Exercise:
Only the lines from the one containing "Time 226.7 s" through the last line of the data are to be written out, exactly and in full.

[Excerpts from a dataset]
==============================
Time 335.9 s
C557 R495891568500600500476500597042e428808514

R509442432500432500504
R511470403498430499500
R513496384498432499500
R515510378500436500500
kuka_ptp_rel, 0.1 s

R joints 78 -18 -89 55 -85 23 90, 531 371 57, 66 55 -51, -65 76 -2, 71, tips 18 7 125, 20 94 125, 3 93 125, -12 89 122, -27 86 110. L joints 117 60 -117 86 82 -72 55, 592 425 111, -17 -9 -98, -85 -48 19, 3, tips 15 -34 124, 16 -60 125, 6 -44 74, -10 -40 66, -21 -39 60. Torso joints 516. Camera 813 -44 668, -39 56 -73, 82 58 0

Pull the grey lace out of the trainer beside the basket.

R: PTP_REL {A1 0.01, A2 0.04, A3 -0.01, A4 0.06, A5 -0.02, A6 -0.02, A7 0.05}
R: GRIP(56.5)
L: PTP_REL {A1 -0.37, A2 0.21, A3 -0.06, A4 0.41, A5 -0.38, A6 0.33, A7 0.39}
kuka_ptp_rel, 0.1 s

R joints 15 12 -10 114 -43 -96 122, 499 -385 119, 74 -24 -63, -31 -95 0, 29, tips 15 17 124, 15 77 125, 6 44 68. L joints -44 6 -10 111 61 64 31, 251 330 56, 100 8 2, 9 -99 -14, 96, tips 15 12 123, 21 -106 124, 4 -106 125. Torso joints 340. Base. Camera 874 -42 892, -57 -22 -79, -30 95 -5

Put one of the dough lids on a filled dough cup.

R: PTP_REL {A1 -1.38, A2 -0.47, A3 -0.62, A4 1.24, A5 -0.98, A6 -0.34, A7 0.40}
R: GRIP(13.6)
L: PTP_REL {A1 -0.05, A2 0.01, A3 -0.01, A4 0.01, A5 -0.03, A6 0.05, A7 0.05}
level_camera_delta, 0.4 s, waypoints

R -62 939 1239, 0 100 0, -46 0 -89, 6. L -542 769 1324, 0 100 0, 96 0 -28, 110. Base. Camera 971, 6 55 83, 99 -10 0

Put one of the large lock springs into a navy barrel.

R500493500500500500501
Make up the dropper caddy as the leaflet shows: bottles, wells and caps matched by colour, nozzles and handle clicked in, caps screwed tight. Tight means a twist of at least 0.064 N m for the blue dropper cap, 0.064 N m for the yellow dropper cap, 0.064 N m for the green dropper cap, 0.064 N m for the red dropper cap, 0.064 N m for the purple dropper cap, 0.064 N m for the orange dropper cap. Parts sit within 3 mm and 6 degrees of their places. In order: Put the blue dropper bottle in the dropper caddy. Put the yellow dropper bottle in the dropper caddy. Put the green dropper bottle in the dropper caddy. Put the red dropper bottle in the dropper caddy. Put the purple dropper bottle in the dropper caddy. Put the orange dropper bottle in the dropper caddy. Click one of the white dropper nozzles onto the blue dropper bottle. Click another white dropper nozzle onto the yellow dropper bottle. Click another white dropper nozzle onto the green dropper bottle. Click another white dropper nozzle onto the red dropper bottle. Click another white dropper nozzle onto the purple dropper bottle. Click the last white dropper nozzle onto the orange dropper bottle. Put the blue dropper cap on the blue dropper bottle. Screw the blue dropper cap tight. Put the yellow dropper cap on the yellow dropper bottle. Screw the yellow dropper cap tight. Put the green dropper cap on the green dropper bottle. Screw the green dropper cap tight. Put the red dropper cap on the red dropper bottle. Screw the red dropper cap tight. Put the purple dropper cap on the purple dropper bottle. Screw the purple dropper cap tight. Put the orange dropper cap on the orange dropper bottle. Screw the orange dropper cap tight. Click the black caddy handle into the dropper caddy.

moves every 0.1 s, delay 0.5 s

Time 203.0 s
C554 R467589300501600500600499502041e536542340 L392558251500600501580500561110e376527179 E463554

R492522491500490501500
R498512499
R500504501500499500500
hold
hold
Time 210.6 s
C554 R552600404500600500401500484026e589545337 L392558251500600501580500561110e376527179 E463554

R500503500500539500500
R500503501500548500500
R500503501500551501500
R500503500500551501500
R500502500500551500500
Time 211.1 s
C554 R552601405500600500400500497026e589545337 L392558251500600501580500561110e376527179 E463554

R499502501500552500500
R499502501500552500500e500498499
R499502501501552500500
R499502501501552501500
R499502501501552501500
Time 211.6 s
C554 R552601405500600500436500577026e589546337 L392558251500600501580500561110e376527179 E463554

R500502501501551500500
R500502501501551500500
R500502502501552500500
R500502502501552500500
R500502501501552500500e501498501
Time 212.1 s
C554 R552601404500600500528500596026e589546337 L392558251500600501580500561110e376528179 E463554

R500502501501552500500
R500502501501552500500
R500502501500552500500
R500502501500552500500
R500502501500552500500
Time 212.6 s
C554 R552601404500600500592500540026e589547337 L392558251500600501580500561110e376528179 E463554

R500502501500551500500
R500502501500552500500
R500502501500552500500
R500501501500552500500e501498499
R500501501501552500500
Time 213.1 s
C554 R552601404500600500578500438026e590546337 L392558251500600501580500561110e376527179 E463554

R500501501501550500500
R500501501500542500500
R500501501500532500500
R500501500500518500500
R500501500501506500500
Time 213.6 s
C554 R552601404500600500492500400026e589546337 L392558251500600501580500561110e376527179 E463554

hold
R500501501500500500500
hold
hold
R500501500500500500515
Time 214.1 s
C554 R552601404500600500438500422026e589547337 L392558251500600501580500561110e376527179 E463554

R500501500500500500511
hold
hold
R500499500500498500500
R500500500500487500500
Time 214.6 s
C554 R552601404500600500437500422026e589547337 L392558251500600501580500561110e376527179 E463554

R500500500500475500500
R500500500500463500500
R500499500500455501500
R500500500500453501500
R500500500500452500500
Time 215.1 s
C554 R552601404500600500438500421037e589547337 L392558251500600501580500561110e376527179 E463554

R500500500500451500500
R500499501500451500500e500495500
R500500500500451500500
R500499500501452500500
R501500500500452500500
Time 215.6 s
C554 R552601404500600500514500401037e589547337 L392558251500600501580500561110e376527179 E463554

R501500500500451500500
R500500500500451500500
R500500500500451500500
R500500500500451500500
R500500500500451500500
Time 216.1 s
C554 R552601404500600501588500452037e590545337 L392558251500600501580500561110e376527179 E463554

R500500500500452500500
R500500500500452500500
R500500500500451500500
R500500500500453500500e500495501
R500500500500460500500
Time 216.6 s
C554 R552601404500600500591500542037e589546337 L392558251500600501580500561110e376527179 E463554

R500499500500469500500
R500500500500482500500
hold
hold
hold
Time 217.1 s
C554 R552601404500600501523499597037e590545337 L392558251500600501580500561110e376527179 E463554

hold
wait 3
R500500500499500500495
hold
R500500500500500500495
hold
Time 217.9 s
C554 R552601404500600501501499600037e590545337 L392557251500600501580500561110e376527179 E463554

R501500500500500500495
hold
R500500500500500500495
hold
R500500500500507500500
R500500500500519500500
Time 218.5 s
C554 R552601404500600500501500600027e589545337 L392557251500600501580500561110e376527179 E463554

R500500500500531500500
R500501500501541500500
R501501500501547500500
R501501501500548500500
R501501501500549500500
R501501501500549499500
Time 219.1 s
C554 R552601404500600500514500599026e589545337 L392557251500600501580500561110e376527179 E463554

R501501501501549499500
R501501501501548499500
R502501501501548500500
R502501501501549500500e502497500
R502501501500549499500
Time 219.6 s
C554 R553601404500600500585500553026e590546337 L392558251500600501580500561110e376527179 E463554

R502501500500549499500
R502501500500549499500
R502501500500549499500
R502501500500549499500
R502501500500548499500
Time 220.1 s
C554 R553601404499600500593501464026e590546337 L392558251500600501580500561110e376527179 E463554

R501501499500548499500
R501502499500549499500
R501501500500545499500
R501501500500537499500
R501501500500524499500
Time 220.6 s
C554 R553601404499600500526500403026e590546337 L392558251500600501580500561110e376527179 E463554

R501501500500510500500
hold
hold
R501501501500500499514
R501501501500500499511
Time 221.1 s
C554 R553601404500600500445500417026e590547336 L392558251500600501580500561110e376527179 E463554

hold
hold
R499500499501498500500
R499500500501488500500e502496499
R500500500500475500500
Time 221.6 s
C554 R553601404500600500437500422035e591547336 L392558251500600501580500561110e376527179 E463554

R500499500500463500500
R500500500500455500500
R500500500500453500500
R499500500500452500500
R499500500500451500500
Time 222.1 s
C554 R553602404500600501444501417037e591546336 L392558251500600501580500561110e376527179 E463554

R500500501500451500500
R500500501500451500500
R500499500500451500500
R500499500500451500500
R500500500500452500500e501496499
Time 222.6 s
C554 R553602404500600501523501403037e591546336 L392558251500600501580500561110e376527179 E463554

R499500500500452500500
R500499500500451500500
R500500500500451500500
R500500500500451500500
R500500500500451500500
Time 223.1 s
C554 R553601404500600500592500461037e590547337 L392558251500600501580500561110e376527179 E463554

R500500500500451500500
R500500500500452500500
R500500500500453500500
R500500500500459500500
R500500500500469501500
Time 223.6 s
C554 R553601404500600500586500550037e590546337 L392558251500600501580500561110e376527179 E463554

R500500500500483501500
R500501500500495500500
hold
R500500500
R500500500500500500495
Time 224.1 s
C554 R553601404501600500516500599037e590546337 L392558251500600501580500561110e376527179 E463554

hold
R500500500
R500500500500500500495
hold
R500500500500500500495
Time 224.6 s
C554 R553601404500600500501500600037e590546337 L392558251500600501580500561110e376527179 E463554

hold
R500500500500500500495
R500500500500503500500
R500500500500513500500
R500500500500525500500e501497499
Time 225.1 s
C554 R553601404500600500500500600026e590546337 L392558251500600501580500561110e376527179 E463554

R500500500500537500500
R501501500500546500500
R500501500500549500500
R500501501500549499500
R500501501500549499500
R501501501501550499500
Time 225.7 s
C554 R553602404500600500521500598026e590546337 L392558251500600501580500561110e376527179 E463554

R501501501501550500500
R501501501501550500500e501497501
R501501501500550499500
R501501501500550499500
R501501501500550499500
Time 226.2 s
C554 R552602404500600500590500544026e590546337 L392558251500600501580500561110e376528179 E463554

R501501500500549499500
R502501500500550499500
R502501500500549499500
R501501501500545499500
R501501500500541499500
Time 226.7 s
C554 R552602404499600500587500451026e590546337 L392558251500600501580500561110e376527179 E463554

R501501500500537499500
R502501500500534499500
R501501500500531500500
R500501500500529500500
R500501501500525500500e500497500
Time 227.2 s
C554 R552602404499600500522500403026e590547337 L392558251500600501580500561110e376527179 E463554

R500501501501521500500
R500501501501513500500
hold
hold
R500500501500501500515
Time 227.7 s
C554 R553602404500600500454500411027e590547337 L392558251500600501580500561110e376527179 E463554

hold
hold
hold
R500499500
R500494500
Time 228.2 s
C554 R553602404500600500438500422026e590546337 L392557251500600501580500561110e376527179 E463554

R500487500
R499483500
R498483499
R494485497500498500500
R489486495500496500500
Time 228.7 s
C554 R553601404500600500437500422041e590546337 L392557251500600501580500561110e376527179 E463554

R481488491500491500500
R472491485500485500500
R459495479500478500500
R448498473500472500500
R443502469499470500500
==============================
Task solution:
Time 226.7 s
C554 R552602404499600500587500451026e590546337 L392558251500600501580500561110e376527179 E463554

R501501500500537499500
R502501500500534499500
R501501500500531500500
R500501500500529500500
R500501501500525500500e500497500
Time 227.2 s
C554 R552602404499600500522500403026e590547337 L392558251500600501580500561110e376527179 E463554

R500501501501521500500
R500501501501513500500
hold
hold
R500500501500501500515
Time 227.7 s
C554 R553602404500600500454500411027e590547337 L392558251500600501580500561110e376527179 E463554

hold
hold
hold
R500499500
R500494500
Time 228.2 s
C554 R553602404500600500438500422026e590546337 L392557251500600501580500561110e376527179 E463554

R500487500
R499483500
R498483499
R494485497500498500500
R489486495500496500500
Time 228.7 s
C554 R553601404500600500437500422041e590546337 L392557251500600501580500561110e376527179 E463554

R481488491500491500500
R472491485500485500500
R459495479500478500500
R448498473500472500500
R443502469499470500500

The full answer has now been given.